Drawing on the work of his mentor, the economic historian Harold Innis (1894–1952), who in his work on the “bias of communication” examined the material substance of communication and its impact on the spatial-temporal organization of societies, McLuhan presented the history of communication as a history of the medium, rather than as a history of the message. McLuhan maintained that the major phases of civilization tended to accord with the introduction and rise to popularity of particular modes of communication technology and consequent changes of the human sensorium at a social level. With the rise of the printing press, social life shifted from a traditional society based upon oral communication to a modern, visual typographic culture that, because of its emphasis on literacy and uniformity, made possible the rise of rational individualism and western nationalism. Since then, electronic media pushed culture into an unprecedented, turbulent media revolution—a techno-cultural society in which communication technology itself has become the central nervous system. It is an age of global communication mediated through radio and TV (and the Internet), which has generated diverse and heterogeneous social relations and brought about the retribalization of the world—the “global village,” as McLuhan famously characterized.

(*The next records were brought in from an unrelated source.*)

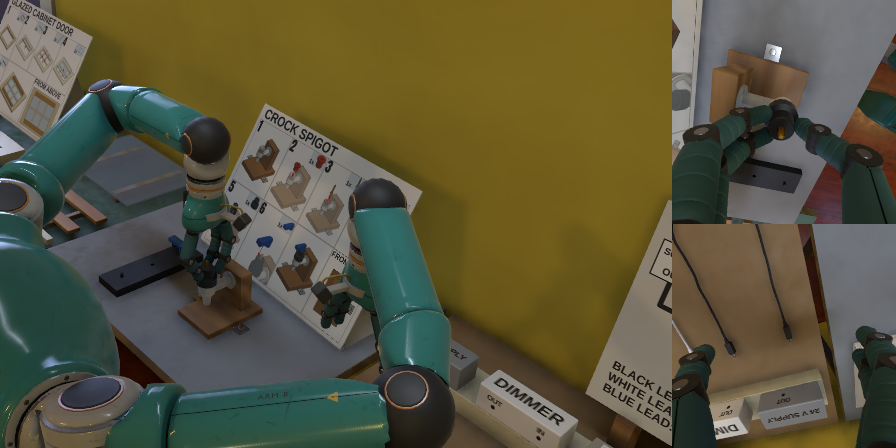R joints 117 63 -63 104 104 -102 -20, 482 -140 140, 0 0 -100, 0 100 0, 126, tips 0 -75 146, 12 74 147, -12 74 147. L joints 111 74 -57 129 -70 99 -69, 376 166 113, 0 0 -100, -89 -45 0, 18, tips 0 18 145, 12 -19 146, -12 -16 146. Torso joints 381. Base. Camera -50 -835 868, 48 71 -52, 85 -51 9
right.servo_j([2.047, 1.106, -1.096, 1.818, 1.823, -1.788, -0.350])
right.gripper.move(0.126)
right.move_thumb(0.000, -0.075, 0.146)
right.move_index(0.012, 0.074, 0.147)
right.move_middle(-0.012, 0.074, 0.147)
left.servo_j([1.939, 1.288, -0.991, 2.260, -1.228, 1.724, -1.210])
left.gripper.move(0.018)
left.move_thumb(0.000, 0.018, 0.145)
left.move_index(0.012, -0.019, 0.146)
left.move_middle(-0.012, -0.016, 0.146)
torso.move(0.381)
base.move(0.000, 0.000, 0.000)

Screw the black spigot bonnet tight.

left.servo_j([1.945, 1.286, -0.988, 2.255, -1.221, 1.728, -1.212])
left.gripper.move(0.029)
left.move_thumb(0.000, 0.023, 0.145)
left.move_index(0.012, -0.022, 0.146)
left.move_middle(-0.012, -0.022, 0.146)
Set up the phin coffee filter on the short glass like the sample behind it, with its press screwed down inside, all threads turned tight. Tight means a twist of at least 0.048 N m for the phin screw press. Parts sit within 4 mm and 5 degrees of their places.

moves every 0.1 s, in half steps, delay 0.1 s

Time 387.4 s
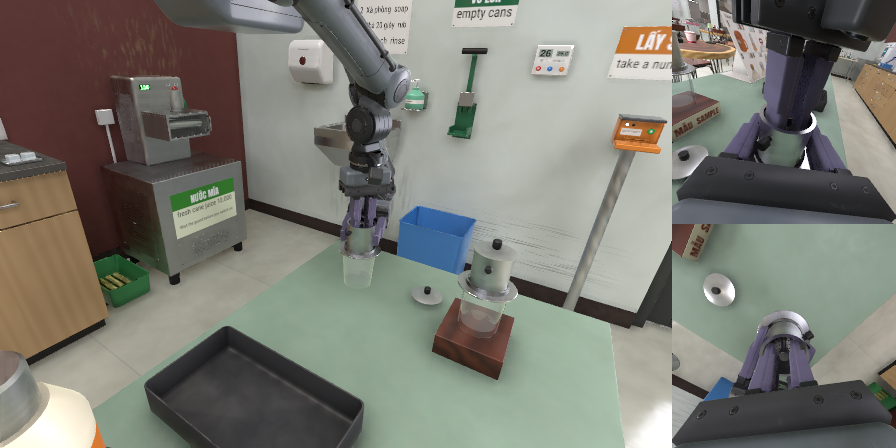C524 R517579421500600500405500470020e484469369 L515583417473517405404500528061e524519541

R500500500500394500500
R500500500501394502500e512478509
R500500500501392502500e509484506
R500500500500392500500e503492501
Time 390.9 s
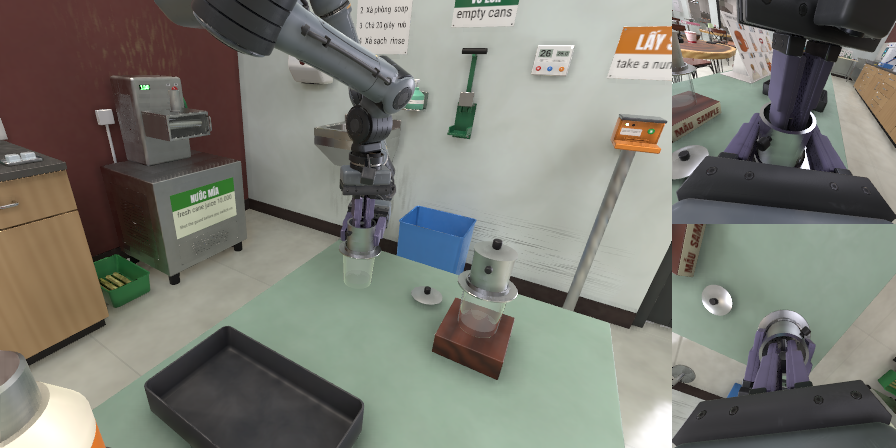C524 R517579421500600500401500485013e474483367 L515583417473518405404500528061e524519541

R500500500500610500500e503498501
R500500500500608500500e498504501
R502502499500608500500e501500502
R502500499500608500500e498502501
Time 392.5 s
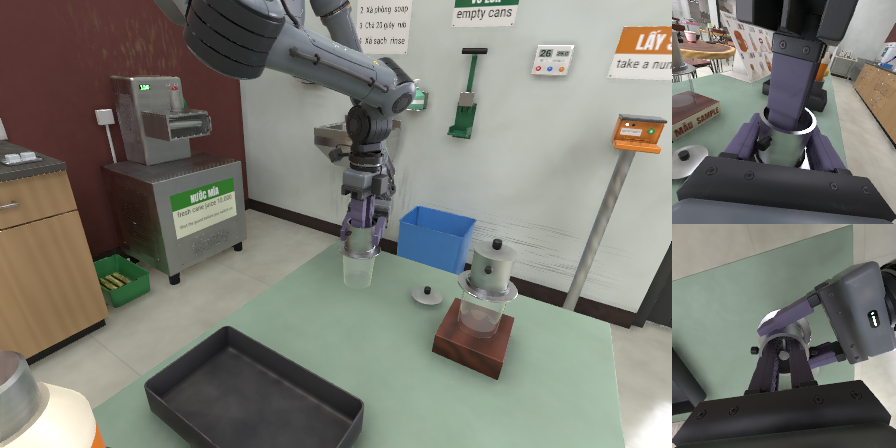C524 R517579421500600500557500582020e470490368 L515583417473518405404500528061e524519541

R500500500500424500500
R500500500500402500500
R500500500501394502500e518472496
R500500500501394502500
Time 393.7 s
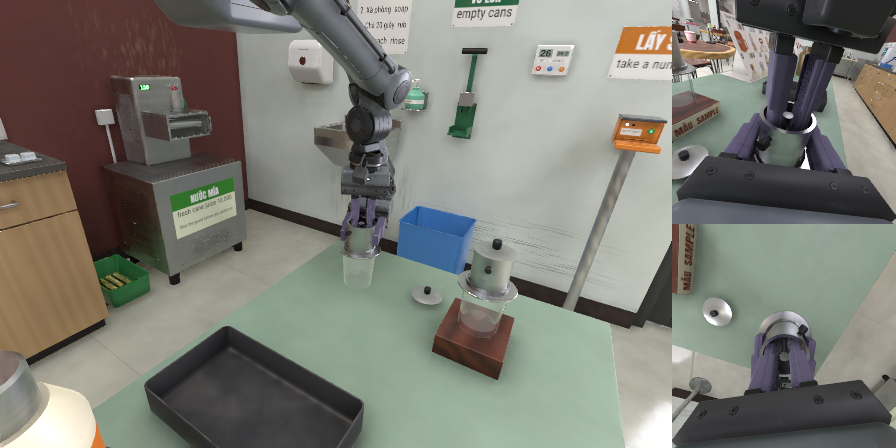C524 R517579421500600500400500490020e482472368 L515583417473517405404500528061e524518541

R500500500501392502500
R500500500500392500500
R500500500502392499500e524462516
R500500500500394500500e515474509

The startling new insight implicated in McLuhan’s statement predated the postmodern turn in media studies, which is typified in the work of Jean Baudrillard (1929–2007). Some critics point out that McLuhan’s technological determinist perspective ignores vital questions related to the functions of various media institutions and the ideological effects of the media on the audience. His erratic and poetic style of writing also makes it difficult to formulate a comprehensive theory of the media and society. Yet, the core aspects of his insight contributed to the development of “medium theory” and “media ecology,” elaborated more systematically by later theorists.
BIBLIOGRAPHY
Innis, Harold. 1951. The Bias of Communication. Toronto: University of Toronto Press.
McLuhan, Marshall. 1951. The Mechanical Bride: Folklore of Industrial Man. New York: Vanguard.
McLuhan, Marshall. 1962. The Gutenberg Galaxy: The Making of Typographic Man. Toronto: University of Toronto Press.
McLuhan, Marshall. 1964. Understanding Media: The Extensions of Man. New York: McGraw-Hill.
McLuhan, Marshall, and Bruce B. Powers. 1989. The Global Village: Transformations in World Life and Media in the Twenty-First Century. New York: Oxford University Press.
Meyrowitz, Joshua. 1985. No Sense of Place: The Impact of Electronic Media on Social Behavior. New York: Oxford University Press.
Ong, Walter. 1982. Orality and Literacy. London: Methuen.
Theall, Donald F. 2001. The Virtual McLuhan. Montreal: McGill-Queen’s University Press.